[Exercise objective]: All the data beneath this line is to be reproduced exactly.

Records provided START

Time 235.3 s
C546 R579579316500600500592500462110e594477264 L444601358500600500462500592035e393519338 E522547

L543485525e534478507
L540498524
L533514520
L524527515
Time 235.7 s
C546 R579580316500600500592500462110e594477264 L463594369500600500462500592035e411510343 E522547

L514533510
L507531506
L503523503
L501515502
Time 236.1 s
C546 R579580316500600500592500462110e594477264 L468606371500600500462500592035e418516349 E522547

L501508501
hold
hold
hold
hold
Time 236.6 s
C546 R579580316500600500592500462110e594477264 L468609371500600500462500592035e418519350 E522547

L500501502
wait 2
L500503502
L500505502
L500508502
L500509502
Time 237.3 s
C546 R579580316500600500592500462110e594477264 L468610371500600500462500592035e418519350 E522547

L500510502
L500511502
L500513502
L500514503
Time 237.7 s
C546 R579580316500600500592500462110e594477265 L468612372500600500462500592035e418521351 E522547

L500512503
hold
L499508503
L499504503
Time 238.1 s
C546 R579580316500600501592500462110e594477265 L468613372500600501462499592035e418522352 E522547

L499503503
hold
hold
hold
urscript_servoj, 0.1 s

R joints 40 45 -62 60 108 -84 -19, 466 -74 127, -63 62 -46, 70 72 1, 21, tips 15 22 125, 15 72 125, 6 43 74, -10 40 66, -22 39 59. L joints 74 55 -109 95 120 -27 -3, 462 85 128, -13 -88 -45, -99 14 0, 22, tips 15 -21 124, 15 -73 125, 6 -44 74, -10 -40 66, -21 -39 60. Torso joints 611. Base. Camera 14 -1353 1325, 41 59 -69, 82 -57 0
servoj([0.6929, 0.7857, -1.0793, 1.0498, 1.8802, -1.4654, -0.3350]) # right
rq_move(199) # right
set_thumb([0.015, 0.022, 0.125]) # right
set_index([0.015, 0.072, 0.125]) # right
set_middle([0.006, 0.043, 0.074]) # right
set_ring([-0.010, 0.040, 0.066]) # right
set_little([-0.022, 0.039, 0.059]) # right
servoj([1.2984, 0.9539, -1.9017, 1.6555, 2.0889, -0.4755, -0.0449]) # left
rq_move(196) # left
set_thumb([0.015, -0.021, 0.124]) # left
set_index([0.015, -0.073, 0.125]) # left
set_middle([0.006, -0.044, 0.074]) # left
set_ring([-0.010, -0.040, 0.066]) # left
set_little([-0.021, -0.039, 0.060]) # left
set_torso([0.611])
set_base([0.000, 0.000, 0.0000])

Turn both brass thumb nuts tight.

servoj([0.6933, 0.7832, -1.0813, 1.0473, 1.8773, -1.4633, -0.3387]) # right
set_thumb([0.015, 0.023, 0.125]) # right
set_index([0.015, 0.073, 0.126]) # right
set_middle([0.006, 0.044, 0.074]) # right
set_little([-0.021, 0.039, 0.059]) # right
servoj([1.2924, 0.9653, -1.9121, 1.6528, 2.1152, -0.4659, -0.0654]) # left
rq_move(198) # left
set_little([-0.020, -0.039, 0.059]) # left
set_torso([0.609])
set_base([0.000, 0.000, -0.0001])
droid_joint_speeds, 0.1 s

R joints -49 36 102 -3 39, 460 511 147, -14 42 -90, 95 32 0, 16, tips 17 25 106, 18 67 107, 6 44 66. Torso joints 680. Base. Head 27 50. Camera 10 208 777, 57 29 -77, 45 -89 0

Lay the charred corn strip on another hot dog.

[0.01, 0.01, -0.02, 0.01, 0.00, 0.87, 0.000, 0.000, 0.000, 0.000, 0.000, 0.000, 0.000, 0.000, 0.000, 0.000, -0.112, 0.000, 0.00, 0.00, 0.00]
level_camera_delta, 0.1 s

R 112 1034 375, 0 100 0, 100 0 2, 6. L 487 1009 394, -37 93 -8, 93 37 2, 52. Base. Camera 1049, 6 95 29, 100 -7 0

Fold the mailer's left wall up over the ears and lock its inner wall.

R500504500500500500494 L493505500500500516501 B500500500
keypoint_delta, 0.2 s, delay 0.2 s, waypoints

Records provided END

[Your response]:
Time 235.3 s
C546 R579579316500600500592500462110e594477264 L444601358500600500462500592035e393519338 E522547

L543485525e534478507
L540498524
L533514520
L524527515
Time 235.7 s
C546 R579580316500600500592500462110e594477264 L463594369500600500462500592035e411510343 E522547

L514533510
L507531506
L503523503
L501515502
Time 236.1 s
C546 R579580316500600500592500462110e594477264 L468606371500600500462500592035e418516349 E522547

L501508501
hold
hold
hold
hold
Time 236.6 s
C546 R579580316500600500592500462110e594477264 L468609371500600500462500592035e418519350 E522547

L500501502
wait 2
L500503502
L500505502
L500508502
L500509502
Time 237.3 s
C546 R579580316500600500592500462110e594477264 L468610371500600500462500592035e418519350 E522547

L500510502
L500511502
L500513502
L500514503
Time 237.7 s
C546 R579580316500600500592500462110e594477265 L468612372500600500462500592035e418521351 E522547

L500512503
hold
L499508503
L499504503
Time 238.1 s
C546 R579580316500600501592500462110e594477265 L468613372500600501462499592035e418522352 E522547

L499503503
hold
hold
hold
urscript_servoj, 0.1 s

R joints 40 45 -62 60 108 -84 -19, 466 -74 127, -63 62 -46, 70 72 1, 21, tips 15 22 125, 15 72 125, 6 43 74, -10 40 66, -22 39 59. L joints 74 55 -109 95 120 -27 -3, 462 85 128, -13 -88 -45, -99 14 0, 22, tips 15 -21 124, 15 -73 125, 6 -44 74, -10 -40 66, -21 -39 60. Torso joints 611. Base. Camera 14 -1353 1325, 41 59 -69, 82 -57 0
servoj([0.6929, 0.7857, -1.0793, 1.0498, 1.8802, -1.4654, -0.3350]) # right
rq_move(199) # right
set_thumb([0.015, 0.022, 0.125]) # right
set_index([0.015, 0.072, 0.125]) # right
set_middle([0.006, 0.043, 0.074]) # right
set_ring([-0.010, 0.040, 0.066]) # right
set_little([-0.022, 0.039, 0.059]) # right
servoj([1.2984, 0.9539, -1.9017, 1.6555, 2.0889, -0.4755, -0.0449]) # left
rq_move(196) # left
set_thumb([0.015, -0.021, 0.124]) # left
set_index([0.015, -0.073, 0.125]) # left
set_middle([0.006, -0.044, 0.074]) # left
set_ring([-0.010, -0.040, 0.066]) # left
set_little([-0.021, -0.039, 0.060]) # left
set_torso([0.611])
set_base([0.000, 0.000, 0.0000])

Turn both brass thumb nuts tight.

servoj([0.6933, 0.7832, -1.0813, 1.0473, 1.8773, -1.4633, -0.3387]) # right
set_thumb([0.015, 0.023, 0.125]) # right
set_index([0.015, 0.073, 0.126]) # right
set_middle([0.006, 0.044, 0.074]) # right
set_little([-0.021, 0.039, 0.059]) # right
servoj([1.2924, 0.9653, -1.9121, 1.6528, 2.1152, -0.4659, -0.0654]) # left
rq_move(198) # left
set_little([-0.020, -0.039, 0.059]) # left
set_torso([0.609])
set_base([0.000, 0.000, -0.0001])
droid_joint_speeds, 0.1 s

R joints -49 36 102 -3 39, 460 511 147, -14 42 -90, 95 32 0, 16, tips 17 25 106, 18 67 107, 6 44 66. Torso joints 680. Base. Head 27 50. Camera 10 208 777, 57 29 -77, 45 -89 0

Lay the charred corn strip on another hot dog.

[0.01, 0.01, -0.02, 0.01, 0.00, 0.87, 0.000, 0.000, 0.000, 0.000, 0.000, 0.000, 0.000, 0.000, 0.000, 0.000, -0.112, 0.000, 0.00, 0.00, 0.00]
level_camera_delta, 0.1 s

R 112 1034 375, 0 100 0, 100 0 2, 6. L 487 1009 394, -37 93 -8, 93 37 2, 52. Base. Camera 1049, 6 95 29, 100 -7 0

Fold the mailer's left wall up over the ears and lock its inner wall.

R500504500500500500494 L493505500500500516501 B500500500
keypoint_delta, 0.2 s, delay 0.2 s, waypoints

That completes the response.